A perl script called barcode.pl was used to separate the reads into their respective groups and then remove the barcode from the read and insert a number at the beginning of each sequence.
Megablast is part of the BLAST package at NCBI and was used to analyze the final trimmed and barcode separated sequence. These sequences were then phylogenetically classified using TaxCollector to attach taxonomic information of the closest bacterial relative to each sequence, according to the best match in a modified bacterial RDP-II database.
Statistical Analysis:
The numbers of sequences were normalized using selector.pl and the Shannon diversity index was determined using a script called shannon.pl.
Results
High throughput sequencing of two 16S rRNA gene datasets was performed to demonstrate the utility of PANGEA for rapid characterization of microbial communities. The rat dataset which contained ~89,000 sequences was analyzed in only 24 hrs using a Mac Book Pro with 2.4 GHz Intel Core 2 Duo and 4GB 667 MHz DDR2 SDRAM.
One of the benefits of PANGEA over other programs, such as CD-HIT, is that PANGEA identifies sequences before clustering instead of after. This is important because it allows every sequence to be classified at the genus and species level first whereas clustering before identification results in loss of representation of smaller sequence reads.

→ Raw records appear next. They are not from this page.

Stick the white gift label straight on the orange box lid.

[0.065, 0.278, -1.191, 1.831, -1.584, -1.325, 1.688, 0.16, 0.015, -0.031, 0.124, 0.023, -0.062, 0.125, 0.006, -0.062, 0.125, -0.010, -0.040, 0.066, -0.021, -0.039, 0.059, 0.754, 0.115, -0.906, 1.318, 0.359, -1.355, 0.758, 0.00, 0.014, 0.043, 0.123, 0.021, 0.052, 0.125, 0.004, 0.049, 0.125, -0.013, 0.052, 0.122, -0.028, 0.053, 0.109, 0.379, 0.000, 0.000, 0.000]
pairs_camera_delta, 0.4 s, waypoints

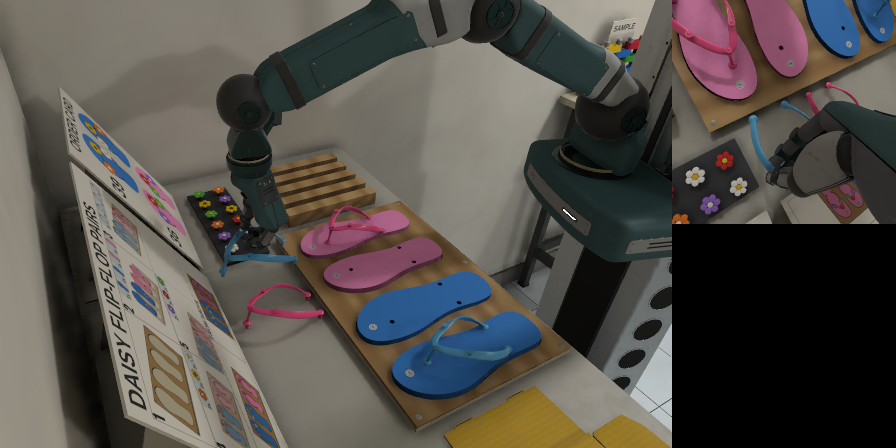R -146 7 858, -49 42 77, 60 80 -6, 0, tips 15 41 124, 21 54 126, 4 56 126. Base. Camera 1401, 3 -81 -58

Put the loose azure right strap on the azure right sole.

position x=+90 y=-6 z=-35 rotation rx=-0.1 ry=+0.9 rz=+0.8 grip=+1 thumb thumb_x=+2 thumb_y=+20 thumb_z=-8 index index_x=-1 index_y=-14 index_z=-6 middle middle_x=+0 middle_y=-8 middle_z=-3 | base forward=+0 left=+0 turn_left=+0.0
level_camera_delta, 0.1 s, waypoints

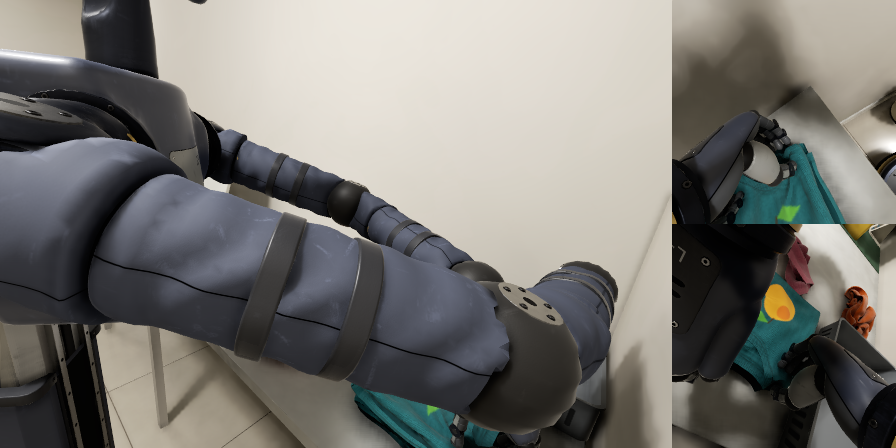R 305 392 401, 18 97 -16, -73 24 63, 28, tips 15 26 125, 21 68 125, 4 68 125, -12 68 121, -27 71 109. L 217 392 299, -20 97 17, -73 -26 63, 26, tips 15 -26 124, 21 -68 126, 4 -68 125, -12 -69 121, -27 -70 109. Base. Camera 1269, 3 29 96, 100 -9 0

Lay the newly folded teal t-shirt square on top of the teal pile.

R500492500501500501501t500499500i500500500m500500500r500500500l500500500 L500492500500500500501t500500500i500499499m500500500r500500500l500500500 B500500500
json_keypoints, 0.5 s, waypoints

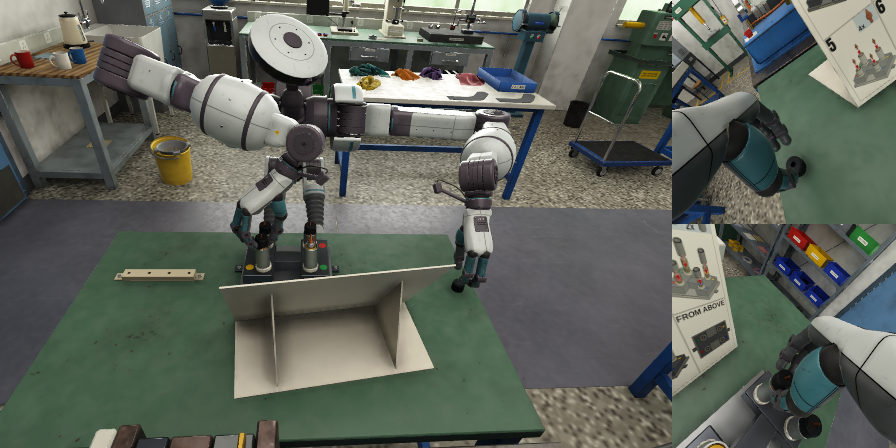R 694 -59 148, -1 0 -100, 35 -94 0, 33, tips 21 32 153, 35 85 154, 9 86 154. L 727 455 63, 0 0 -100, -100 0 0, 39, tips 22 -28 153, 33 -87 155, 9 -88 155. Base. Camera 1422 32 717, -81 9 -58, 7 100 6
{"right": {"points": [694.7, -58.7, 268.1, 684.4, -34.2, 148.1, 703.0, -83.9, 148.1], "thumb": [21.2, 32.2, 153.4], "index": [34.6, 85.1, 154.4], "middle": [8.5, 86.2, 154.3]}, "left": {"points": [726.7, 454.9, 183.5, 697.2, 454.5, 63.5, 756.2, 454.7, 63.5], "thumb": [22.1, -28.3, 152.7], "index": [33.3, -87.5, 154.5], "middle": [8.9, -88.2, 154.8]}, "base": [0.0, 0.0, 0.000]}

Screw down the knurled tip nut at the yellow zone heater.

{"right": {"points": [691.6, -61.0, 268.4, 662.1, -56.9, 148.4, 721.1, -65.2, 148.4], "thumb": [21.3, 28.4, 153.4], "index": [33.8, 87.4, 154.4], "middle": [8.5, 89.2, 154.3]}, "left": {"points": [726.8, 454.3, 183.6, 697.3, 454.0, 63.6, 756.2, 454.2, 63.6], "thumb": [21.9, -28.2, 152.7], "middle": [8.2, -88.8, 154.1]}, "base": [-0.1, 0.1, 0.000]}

If sequences are clustered first, the clusters are created according to sequence length and some sequences may be placed into categories that are not a good fit. In this experiment with rat fecal samples, fewer and sometimes different genera were observed using the CD-HIT method vs. the PANGEA method of data organization.
Another major benefit of PANGEA is that it normalizes the data before community analysis so that the number of sequences in each sample within a barcoded set is identical. This minimizes the effects of variation between the number of sequencing reads for each barcoded data set. Variation in number of reads may be due to errors in quantification of the genomic DNA at the start or problems with samples lacking a barcode during the library construction. Normalization of the data sets is crucial for accurate diversity measurements using the Shannon method.
The authors conclude their paper with a thorough analysis of the differences between PANGEA and another data analysis tool called the RDP Pipeline. A few of the major advantages of PANGEA mentioned include that PANGEA is a stand alone tool not dependent on a web interface. Uploading very large datasets to a web based program is not only slow, but also leads to concern about confidentiality. In addition, the user does not need to wait in line for their project to be finished because they have complete control of the analysis and the databases used. Another advantage of PANGEA over the RDP Pipeline is that PANGEA is fully automated and does not require the user to keep feeding the program files after each step.
More information on the PANGEA workflow and command lines for the program are described in the paper available online.
Summary:
With the explosion of the use of next generation sequencing in metagenomic projects come the need for bioinformatic tools that can organize huge datasets accurately. When files containing data for 300,000,000 sequences are generated in a single run, it is easy to make mistakes and lose critical information if the tools for analysis are not efficient. After reading this report by Adriana, it is clear that PANGEA is an easy to use program for the handling of barcoded amplicon next generation sequencing datasets.